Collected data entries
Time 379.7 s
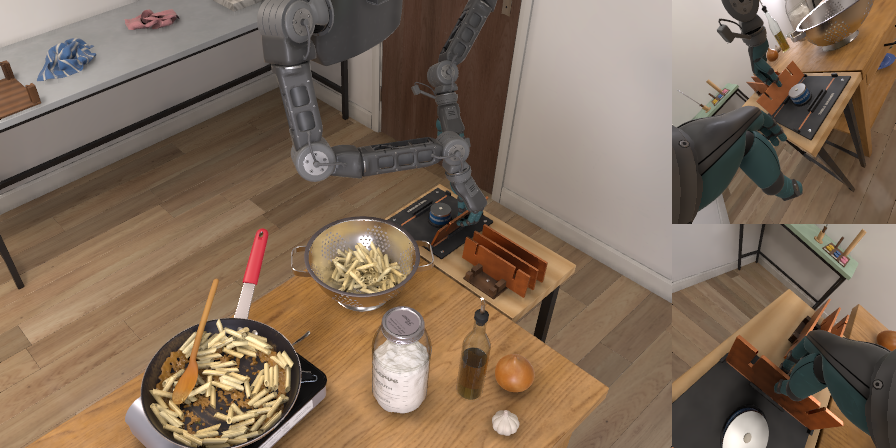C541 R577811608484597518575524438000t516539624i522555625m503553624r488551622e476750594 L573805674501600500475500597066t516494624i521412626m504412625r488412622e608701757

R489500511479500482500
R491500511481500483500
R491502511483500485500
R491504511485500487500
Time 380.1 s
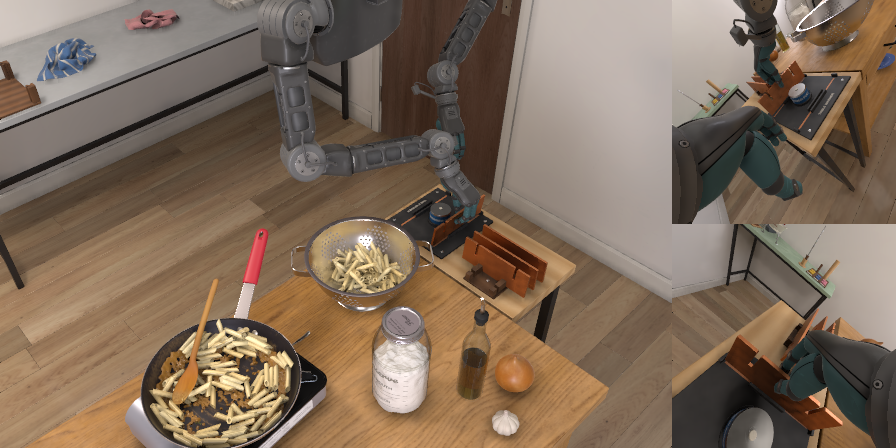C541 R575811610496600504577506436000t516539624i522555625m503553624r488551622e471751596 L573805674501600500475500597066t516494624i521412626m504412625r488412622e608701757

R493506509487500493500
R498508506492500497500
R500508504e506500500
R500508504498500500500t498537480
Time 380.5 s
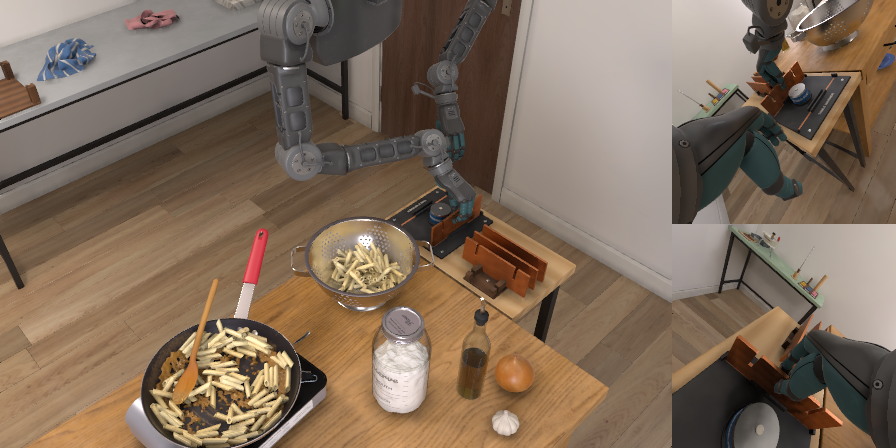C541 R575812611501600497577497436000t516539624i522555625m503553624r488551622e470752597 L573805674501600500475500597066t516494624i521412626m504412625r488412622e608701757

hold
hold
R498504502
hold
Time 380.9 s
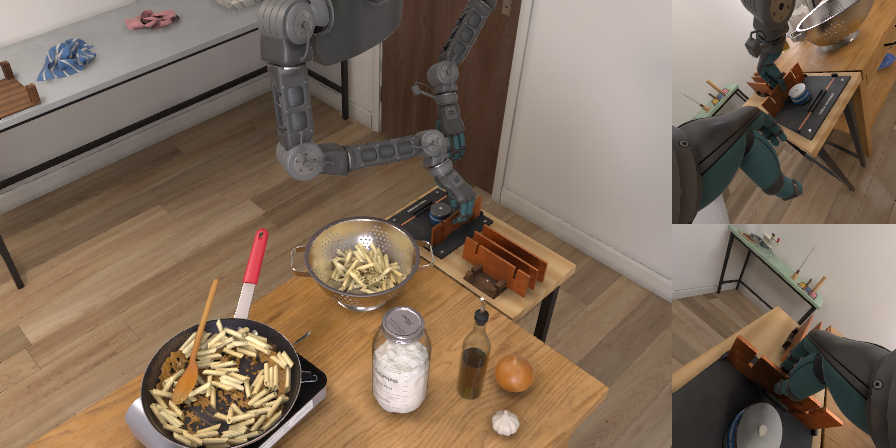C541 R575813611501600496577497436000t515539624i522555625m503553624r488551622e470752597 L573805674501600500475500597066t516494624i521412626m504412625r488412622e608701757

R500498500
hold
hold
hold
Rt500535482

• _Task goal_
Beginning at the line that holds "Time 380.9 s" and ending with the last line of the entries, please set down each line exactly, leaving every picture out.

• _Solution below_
Time 380.9 s
C541 R575813611501600496577497436000t515539624i522555625m503553624r488551622e470752597 L573805674501600500475500597066t516494624i521412626m504412625r488412622e608701757

R500498500
hold
hold
hold
Rt500535482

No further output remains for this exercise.